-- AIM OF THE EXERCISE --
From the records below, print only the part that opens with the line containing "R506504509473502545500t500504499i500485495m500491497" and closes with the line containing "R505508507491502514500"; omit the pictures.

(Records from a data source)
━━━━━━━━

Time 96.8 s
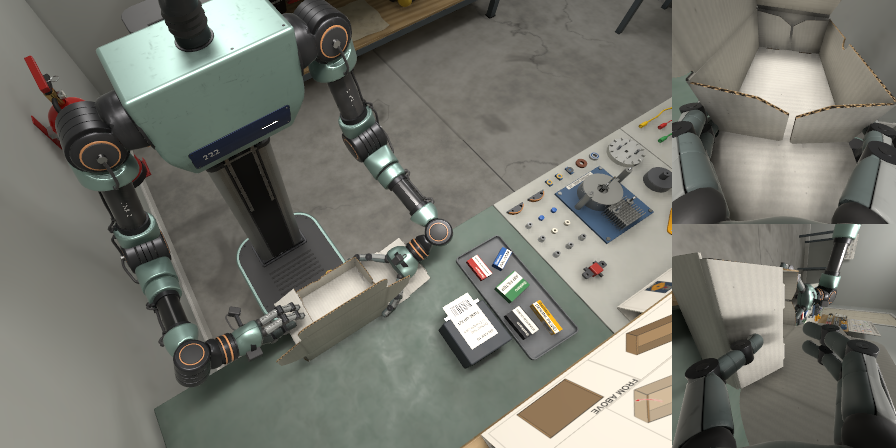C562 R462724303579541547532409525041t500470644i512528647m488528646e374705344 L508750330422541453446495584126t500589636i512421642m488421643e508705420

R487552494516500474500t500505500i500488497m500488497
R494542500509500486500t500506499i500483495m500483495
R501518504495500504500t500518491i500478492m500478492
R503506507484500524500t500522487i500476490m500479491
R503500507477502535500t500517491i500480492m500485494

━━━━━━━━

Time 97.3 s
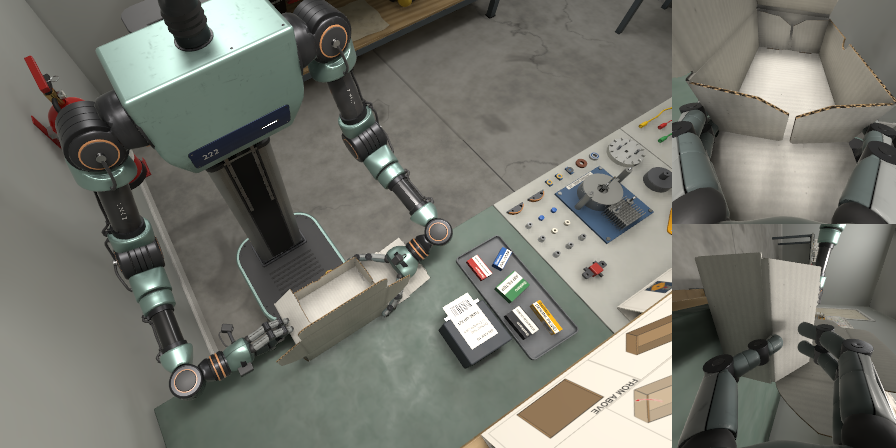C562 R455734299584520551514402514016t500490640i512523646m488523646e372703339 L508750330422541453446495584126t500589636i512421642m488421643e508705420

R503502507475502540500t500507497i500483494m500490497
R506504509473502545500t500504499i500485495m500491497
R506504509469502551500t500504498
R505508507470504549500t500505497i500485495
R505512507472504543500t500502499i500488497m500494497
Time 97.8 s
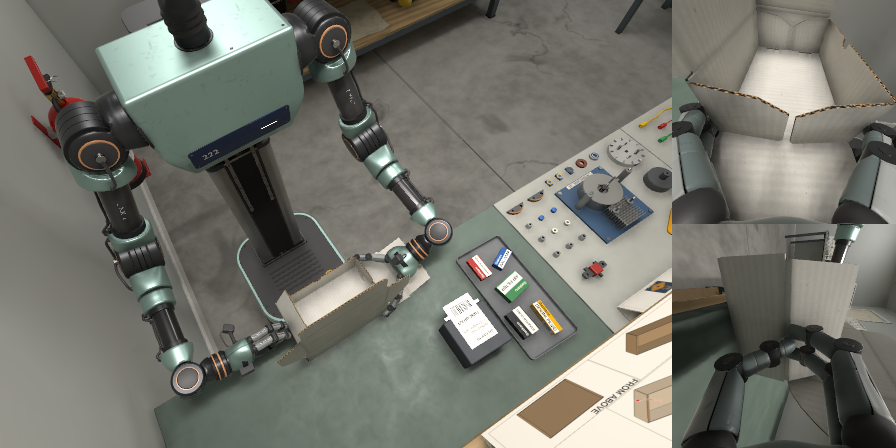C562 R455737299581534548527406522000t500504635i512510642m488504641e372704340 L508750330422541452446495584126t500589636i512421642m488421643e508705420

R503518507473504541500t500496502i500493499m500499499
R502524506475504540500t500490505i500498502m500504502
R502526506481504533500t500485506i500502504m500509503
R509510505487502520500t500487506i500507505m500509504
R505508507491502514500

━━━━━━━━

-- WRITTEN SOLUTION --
R506504509473502545500t500504499i500485495m500491497
R506504509469502551500t500504498
R505508507470504549500t500505497i500485495
R505512507472504543500t500502499i500488497m500494497
Time 97.8 s
C562 R455737299581534548527406522000t500504635i512510642m488504641e372704340 L508750330422541452446495584126t500589636i512421642m488421643e508705420

R503518507473504541500t500496502i500493499m500499499
R502524506475504540500t500490505i500498502m500504502
R502526506481504533500t500485506i500502504m500509503
R509510505487502520500t500487506i500507505m500509504
R505508507491502514500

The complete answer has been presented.